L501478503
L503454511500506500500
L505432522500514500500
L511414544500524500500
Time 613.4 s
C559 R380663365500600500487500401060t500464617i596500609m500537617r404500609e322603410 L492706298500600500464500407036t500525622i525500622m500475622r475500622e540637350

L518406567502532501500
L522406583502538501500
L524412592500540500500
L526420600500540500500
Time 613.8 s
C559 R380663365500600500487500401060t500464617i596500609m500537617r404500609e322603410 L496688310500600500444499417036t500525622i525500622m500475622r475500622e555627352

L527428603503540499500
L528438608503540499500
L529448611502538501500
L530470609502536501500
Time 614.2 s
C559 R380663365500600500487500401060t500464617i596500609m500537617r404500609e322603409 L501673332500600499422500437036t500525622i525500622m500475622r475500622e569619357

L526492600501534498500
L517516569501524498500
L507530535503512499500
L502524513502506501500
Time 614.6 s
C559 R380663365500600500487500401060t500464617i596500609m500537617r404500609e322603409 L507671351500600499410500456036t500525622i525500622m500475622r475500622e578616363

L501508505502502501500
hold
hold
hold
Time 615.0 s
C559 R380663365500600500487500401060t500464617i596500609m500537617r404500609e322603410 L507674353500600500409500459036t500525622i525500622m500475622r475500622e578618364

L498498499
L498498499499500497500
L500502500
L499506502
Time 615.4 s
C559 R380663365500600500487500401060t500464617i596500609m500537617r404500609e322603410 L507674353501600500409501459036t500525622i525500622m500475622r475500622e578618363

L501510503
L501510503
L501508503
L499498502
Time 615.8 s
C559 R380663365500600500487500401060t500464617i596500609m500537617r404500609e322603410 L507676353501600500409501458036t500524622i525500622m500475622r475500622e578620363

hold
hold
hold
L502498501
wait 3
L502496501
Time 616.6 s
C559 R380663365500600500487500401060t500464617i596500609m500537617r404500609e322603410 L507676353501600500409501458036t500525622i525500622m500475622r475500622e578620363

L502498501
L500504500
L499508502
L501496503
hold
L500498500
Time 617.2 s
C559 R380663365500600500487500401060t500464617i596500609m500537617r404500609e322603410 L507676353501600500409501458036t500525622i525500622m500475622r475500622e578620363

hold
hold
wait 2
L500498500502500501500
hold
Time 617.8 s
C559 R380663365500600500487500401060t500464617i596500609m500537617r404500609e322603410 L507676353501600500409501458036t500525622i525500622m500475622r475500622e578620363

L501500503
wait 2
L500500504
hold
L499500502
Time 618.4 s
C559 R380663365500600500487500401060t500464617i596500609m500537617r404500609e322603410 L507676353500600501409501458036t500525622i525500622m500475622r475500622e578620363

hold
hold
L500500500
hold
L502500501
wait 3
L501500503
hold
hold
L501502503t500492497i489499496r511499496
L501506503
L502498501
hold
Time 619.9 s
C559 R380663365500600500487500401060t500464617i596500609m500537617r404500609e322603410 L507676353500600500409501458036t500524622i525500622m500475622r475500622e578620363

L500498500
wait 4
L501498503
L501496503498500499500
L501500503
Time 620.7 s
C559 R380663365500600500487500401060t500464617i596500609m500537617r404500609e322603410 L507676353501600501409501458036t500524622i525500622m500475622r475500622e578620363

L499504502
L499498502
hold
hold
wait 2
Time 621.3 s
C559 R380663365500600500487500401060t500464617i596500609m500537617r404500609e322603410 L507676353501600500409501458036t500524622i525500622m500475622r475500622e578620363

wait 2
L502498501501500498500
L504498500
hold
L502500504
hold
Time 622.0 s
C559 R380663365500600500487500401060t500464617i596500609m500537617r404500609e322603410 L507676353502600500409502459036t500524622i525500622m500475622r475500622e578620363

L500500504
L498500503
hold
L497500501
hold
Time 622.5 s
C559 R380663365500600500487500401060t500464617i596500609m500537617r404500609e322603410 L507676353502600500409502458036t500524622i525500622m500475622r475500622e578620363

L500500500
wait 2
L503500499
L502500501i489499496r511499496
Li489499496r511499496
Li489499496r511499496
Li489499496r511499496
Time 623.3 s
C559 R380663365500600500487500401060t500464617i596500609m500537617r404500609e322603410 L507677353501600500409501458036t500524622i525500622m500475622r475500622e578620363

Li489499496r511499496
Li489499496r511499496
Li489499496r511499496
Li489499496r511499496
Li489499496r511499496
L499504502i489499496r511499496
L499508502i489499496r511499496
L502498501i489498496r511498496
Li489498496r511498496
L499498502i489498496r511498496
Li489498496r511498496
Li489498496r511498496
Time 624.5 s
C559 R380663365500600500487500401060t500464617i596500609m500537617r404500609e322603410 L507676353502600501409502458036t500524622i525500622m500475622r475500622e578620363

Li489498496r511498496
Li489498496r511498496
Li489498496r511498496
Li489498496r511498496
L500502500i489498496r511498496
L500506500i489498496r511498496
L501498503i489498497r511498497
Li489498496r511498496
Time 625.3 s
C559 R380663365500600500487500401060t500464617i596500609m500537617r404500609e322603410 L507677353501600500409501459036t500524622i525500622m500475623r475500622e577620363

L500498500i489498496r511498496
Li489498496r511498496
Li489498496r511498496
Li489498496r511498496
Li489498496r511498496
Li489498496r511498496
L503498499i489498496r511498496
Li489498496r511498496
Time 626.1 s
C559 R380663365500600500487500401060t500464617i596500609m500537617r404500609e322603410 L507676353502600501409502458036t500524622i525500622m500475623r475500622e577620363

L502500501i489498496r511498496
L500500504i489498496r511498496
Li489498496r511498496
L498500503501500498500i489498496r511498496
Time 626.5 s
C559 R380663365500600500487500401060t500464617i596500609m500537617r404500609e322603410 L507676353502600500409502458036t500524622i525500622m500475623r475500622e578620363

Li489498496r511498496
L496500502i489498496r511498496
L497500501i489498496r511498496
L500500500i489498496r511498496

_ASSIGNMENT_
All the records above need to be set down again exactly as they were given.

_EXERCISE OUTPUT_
L501478503
L503454511500506500500
L505432522500514500500
L511414544500524500500
Time 613.4 s
C559 R380663365500600500487500401060t500464617i596500609m500537617r404500609e322603410 L492706298500600500464500407036t500525622i525500622m500475622r475500622e540637350

L518406567502532501500
L522406583502538501500
L524412592500540500500
L526420600500540500500
Time 613.8 s
C559 R380663365500600500487500401060t500464617i596500609m500537617r404500609e322603410 L496688310500600500444499417036t500525622i525500622m500475622r475500622e555627352

L527428603503540499500
L528438608503540499500
L529448611502538501500
L530470609502536501500
Time 614.2 s
C559 R380663365500600500487500401060t500464617i596500609m500537617r404500609e322603409 L501673332500600499422500437036t500525622i525500622m500475622r475500622e569619357

L526492600501534498500
L517516569501524498500
L507530535503512499500
L502524513502506501500
Time 614.6 s
C559 R380663365500600500487500401060t500464617i596500609m500537617r404500609e322603409 L507671351500600499410500456036t500525622i525500622m500475622r475500622e578616363

L501508505502502501500
hold
hold
hold
Time 615.0 s
C559 R380663365500600500487500401060t500464617i596500609m500537617r404500609e322603410 L507674353500600500409500459036t500525622i525500622m500475622r475500622e578618364

L498498499
L498498499499500497500
L500502500
L499506502
Time 615.4 s
C559 R380663365500600500487500401060t500464617i596500609m500537617r404500609e322603410 L507674353501600500409501459036t500525622i525500622m500475622r475500622e578618363

L501510503
L501510503
L501508503
L499498502
Time 615.8 s
C559 R380663365500600500487500401060t500464617i596500609m500537617r404500609e322603410 L507676353501600500409501458036t500524622i525500622m500475622r475500622e578620363

hold
hold
hold
L502498501
wait 3
L502496501
Time 616.6 s
C559 R380663365500600500487500401060t500464617i596500609m500537617r404500609e322603410 L507676353501600500409501458036t500525622i525500622m500475622r475500622e578620363

L502498501
L500504500
L499508502
L501496503
hold
L500498500
Time 617.2 s
C559 R380663365500600500487500401060t500464617i596500609m500537617r404500609e322603410 L507676353501600500409501458036t500525622i525500622m500475622r475500622e578620363

hold
hold
wait 2
L500498500502500501500
hold
Time 617.8 s
C559 R380663365500600500487500401060t500464617i596500609m500537617r404500609e322603410 L507676353501600500409501458036t500525622i525500622m500475622r475500622e578620363

L501500503
wait 2
L500500504
hold
L499500502
Time 618.4 s
C559 R380663365500600500487500401060t500464617i596500609m500537617r404500609e322603410 L507676353500600501409501458036t500525622i525500622m500475622r475500622e578620363

hold
hold
L500500500
hold
L502500501
wait 3
L501500503
hold
hold
L501502503t500492497i489499496r511499496
L501506503
L502498501
hold
Time 619.9 s
C559 R380663365500600500487500401060t500464617i596500609m500537617r404500609e322603410 L507676353500600500409501458036t500524622i525500622m500475622r475500622e578620363

L500498500
wait 4
L501498503
L501496503498500499500
L501500503
Time 620.7 s
C559 R380663365500600500487500401060t500464617i596500609m500537617r404500609e322603410 L507676353501600501409501458036t500524622i525500622m500475622r475500622e578620363

L499504502
L499498502
hold
hold
wait 2
Time 621.3 s
C559 R380663365500600500487500401060t500464617i596500609m500537617r404500609e322603410 L507676353501600500409501458036t500524622i525500622m500475622r475500622e578620363

wait 2
L502498501501500498500
L504498500
hold
L502500504
hold
Time 622.0 s
C559 R380663365500600500487500401060t500464617i596500609m500537617r404500609e322603410 L507676353502600500409502459036t500524622i525500622m500475622r475500622e578620363

L500500504
L498500503
hold
L497500501
hold
Time 622.5 s
C559 R380663365500600500487500401060t500464617i596500609m500537617r404500609e322603410 L507676353502600500409502458036t500524622i525500622m500475622r475500622e578620363

L500500500
wait 2
L503500499
L502500501i489499496r511499496
Li489499496r511499496
Li489499496r511499496
Li489499496r511499496
Time 623.3 s
C559 R380663365500600500487500401060t500464617i596500609m500537617r404500609e322603410 L507677353501600500409501458036t500524622i525500622m500475622r475500622e578620363

Li489499496r511499496
Li489499496r511499496
Li489499496r511499496
Li489499496r511499496
Li489499496r511499496
L499504502i489499496r511499496
L499508502i489499496r511499496
L502498501i489498496r511498496
Li489498496r511498496
L499498502i489498496r511498496
Li489498496r511498496
Li489498496r511498496
Time 624.5 s
C559 R380663365500600500487500401060t500464617i596500609m500537617r404500609e322603410 L507676353502600501409502458036t500524622i525500622m500475622r475500622e578620363

Li489498496r511498496
Li489498496r511498496
Li489498496r511498496
Li489498496r511498496
L500502500i489498496r511498496
L500506500i489498496r511498496
L501498503i489498497r511498497
Li489498496r511498496
Time 625.3 s
C559 R380663365500600500487500401060t500464617i596500609m500537617r404500609e322603410 L507677353501600500409501459036t500524622i525500622m500475623r475500622e577620363

L500498500i489498496r511498496
Li489498496r511498496
Li489498496r511498496
Li489498496r511498496
Li489498496r511498496
Li489498496r511498496
L503498499i489498496r511498496
Li489498496r511498496
Time 626.1 s
C559 R380663365500600500487500401060t500464617i596500609m500537617r404500609e322603410 L507676353502600501409502458036t500524622i525500622m500475623r475500622e577620363

L502500501i489498496r511498496
L500500504i489498496r511498496
Li489498496r511498496
L498500503501500498500i489498496r511498496
Time 626.5 s
C559 R380663365500600500487500401060t500464617i596500609m500537617r404500609e322603410 L507676353502600500409502458036t500524622i525500622m500475623r475500622e578620363

Li489498496r511498496
L496500502i489498496r511498496
L497500501i489498496r511498496
L500500500i489498496r511498496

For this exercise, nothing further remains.